OpenAI Announces ChatGPT’s New Abilities: Speaking, Listening, and Image Processing!


OpenAI has introduced a significant update to ChatGPT, equipping it with the ability to understand spoken words, respond with a synthetic voice, and process images. This marks the most substantial enhancement since the introduction of GPT-4. Users can now engage in voice conversations via ChatGPT’s mobile app, selecting from five different synthetic voices for the bot’s responses. Additionally, users can share images with ChatGPT and even highlight specific areas of interest or request analysis, such as identifying types of clouds.

These updates are set to be gradually rolled out to paying users over the next two weeks. While voice functionality will be limited to the iOS and Android apps, image processing capabilities will be accessible on all platforms.
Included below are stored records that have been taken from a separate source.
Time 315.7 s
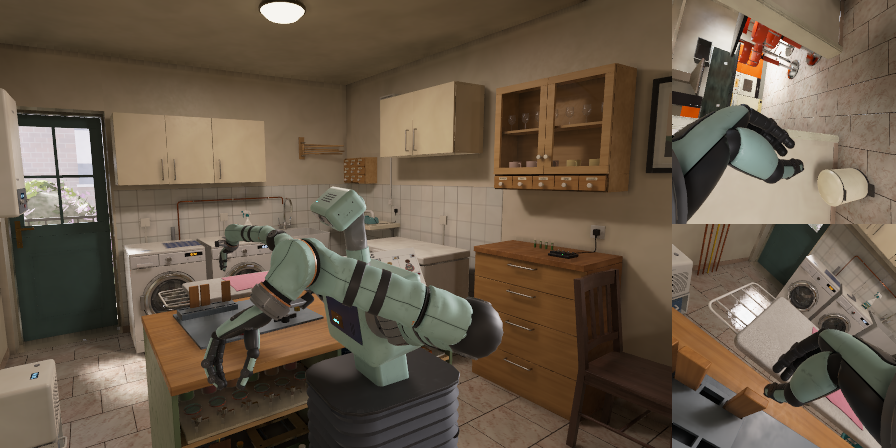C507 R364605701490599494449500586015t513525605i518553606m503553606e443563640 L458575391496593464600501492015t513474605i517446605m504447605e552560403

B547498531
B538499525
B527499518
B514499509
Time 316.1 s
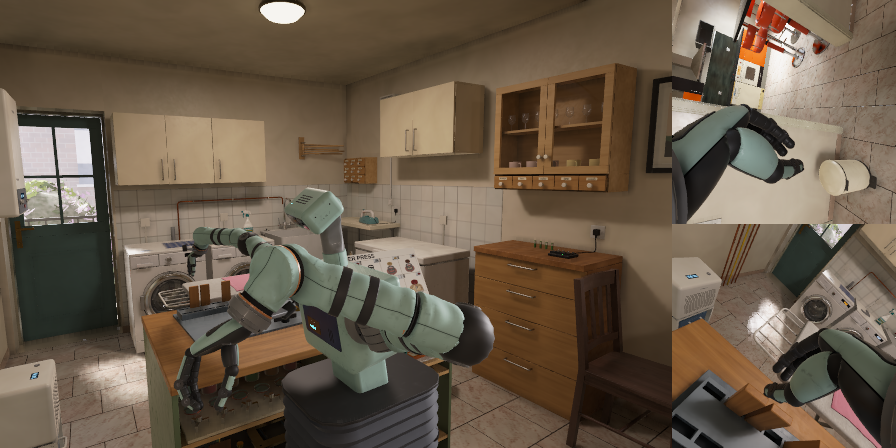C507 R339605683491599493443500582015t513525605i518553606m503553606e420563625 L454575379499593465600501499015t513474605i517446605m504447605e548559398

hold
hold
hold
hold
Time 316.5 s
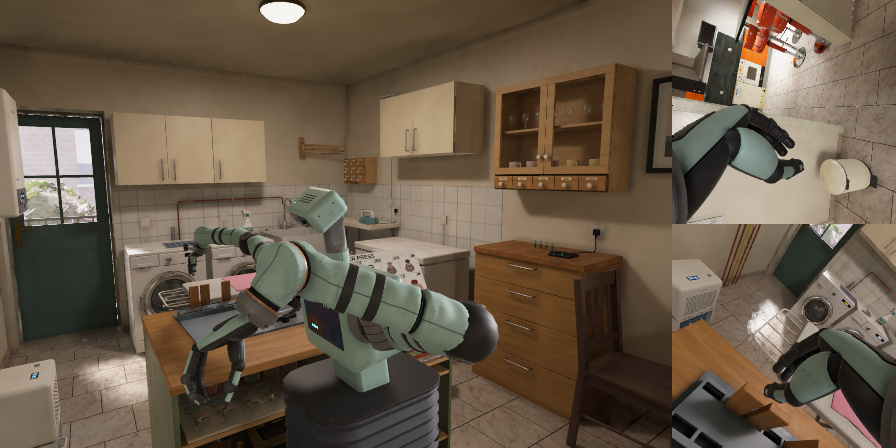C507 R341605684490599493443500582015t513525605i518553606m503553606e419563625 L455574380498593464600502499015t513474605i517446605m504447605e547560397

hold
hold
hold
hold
This development comes in the midst of intensifying competition in the chatbot arena, with industry leaders like OpenAI, Microsoft, Google, and Anthropic vying to enhance their offerings. Major tech companies are not only launching new chatbot applications but also introducing new features. For instance, Google has unveiled numerous updates to its Bard chatbot, and Microsoft has integrated visual search into Bing.
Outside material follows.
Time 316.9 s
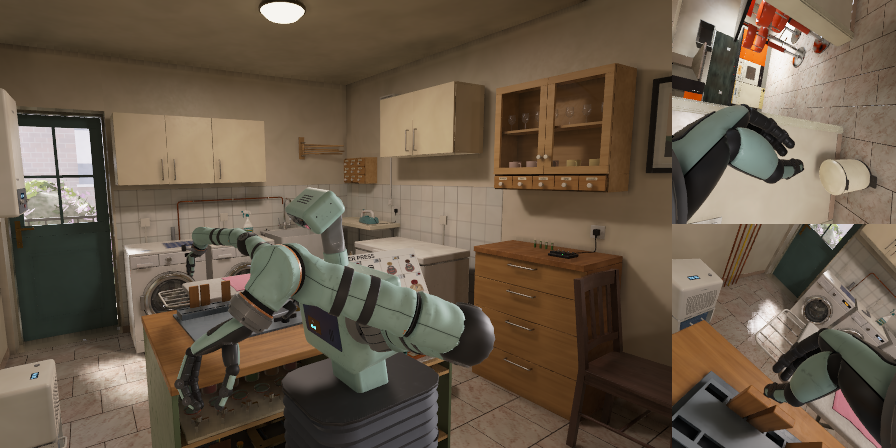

Earlier this year, Microsoft significantly bolstered its investment in OpenAI with an additional $10 billion, marking it as the largest AI investment of the year. In April, OpenAI reportedly concluded a $300 million share sale, valuing the company between $27 billion and $29 billion, with backing from firms like Sequoia Capital and Andreessen Horowitz.
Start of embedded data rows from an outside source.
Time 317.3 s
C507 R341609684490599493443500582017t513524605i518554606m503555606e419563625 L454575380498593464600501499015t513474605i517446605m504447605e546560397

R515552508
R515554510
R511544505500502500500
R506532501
There are concerns raised by experts regarding AI-generated synthetic voices. While they enhance user experience, they also have the potential to facilitate more convincing deepfakes. Deepfakes have been explored by cyber threat actors and researchers for their potential in breaching cybersecurity systems.

OpenAI has acknowledged these concerns in its announcement, clarifying that the synthetic voices were “created with voice actors we have directly worked with,” rather than sourced from unknown individuals.

However, the release provides limited details about how OpenAI plans to use consumer voice inputs and how they intend to secure this data if utilized. OpenAI has not immediately responded to requests for further information. According to the company’s terms of service, consumers own their inputs “to the extent permitted by applicable law.”